In a way this is also the bad news. If this server and its operating environment was more complicated to set up, we would have more motivation to pick one of the cloud server automation systems, learn it, and build our cloud server's configuration in it so we could have, for example, a command line 'rebuild this machine and tell me its new IP' script that we could run as needed. Since rebuilding the machine as needed is so simple and fast, it's probably never going to motivate us into learning a cloud server automation system (at least not by itself, if we had a whole collection of simple cloud VMs we might feel differently, but that's unlikely for various reasons).

Although setting up a new instance of this cloud server is simple enough, it's also not trivial. Doing it by hand means dealing with the cloud vendor's website and going through a bunch of clicking on things to set various settings and options we need. If we had a cloud automation system we knew and already had all set up, it would be better to use it. If we're going to do much more with cloud stuff, I suspect we'll soon want to automate things, both to make us less annoyed at working through websites and to keep everything consistent and visible.

(Also, cloud automation feels like something that I should be learning sooner or later, and now I have a cloud environment I can experiment with. Possibly my very first step should be exploring whatever basic command line tools exist for the particular cloud vendor we're using, since that would save dealing with the web interface in all its annoyance.)

sysadmin/FirstCloudVMAndAutomation written at 22:52:33; Add Comment

2024-05-15

Turning off the X server's CapsLock modifier

In the process of upgraded my office desktop to Fedora 40, I wound up needing to turn off the X server's CapsLock modifier. For people with a normal keyboard setup, this is simple; to turn off the CapsLock modifier, you tap the CapsLock key. However, I turn CapsLock into another Ctrl key (and then I make heavy use of tapping CapsLock to start dmenu (also)), which leaves the regular CapsLock functionality unavailable to me under normal circumstances. Since I don't have a CapsLock key, you might wonder how the CapsLock modifier got turned on in the first place.

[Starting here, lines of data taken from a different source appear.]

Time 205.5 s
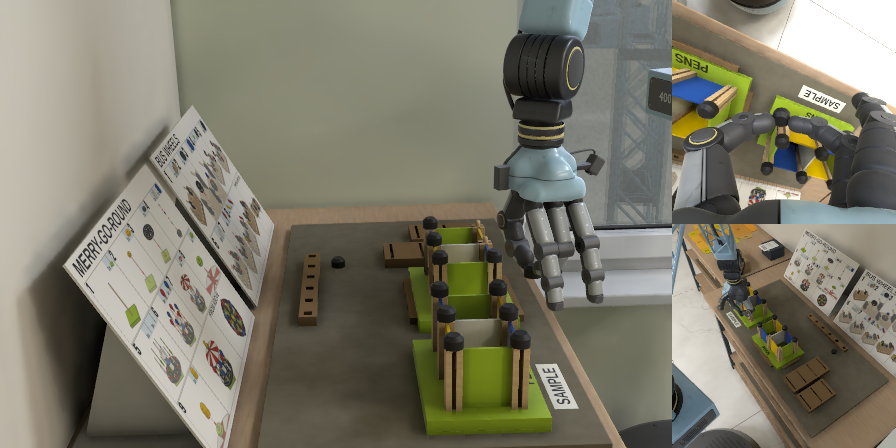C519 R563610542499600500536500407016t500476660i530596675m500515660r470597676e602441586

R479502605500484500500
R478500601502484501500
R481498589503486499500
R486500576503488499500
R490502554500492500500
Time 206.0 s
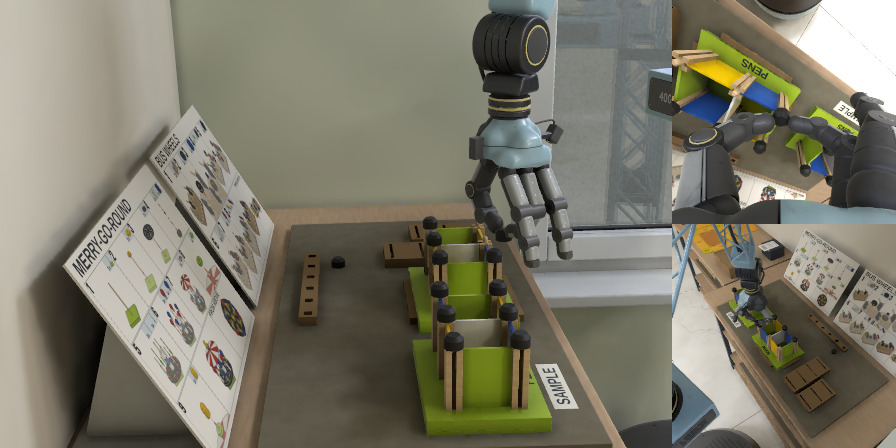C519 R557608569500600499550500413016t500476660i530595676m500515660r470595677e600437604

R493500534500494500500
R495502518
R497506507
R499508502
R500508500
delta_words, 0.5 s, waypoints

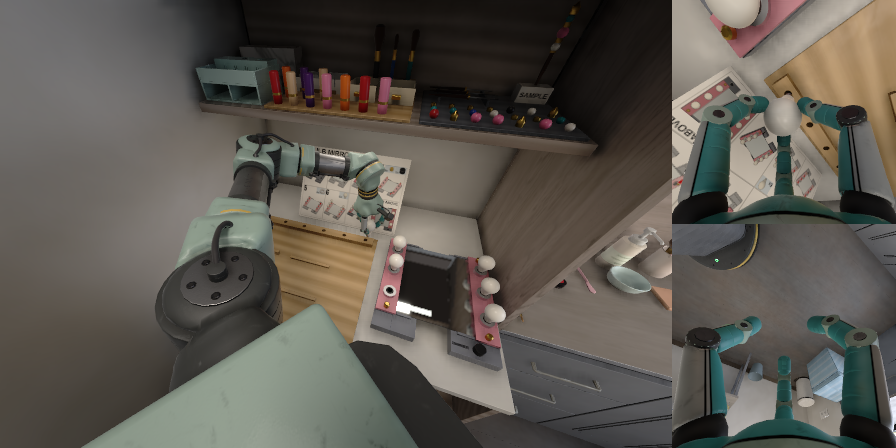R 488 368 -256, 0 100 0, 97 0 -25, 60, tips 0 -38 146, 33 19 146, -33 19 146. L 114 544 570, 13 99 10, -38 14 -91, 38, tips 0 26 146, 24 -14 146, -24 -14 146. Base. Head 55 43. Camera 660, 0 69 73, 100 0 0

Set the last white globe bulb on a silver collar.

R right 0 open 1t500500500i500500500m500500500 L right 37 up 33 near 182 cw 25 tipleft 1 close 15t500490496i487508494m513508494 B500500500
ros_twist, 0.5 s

The answer is that sometimes I have a CapsLock key after all. I turn CapsLock into Ctrl with setxkbmap settings, and apparently some Fedora packages clears these keyboard mapping settings when they're updated. Since upgrading to a new Fedora release updates all of these packages, my 'Ctrl' key resets to CapsLock during the process and I don't necessarily notice immediately. Because I expect my input settings to get cleared, I have a script to re-establish them, which I run when I notice my special Ctrl key handling isn't working. What happened this time around was that I noticed that my keyboard settings had been cleared when CapsLock didn't work as Ctrl, then reflexively invoked the script. Of course at this point I had tapped CapsLock, which turned on the CapsLock modifier, and then when the script reset CapsLock to be Ctrl, I no longer had a key that I could use to turn CapsLock off.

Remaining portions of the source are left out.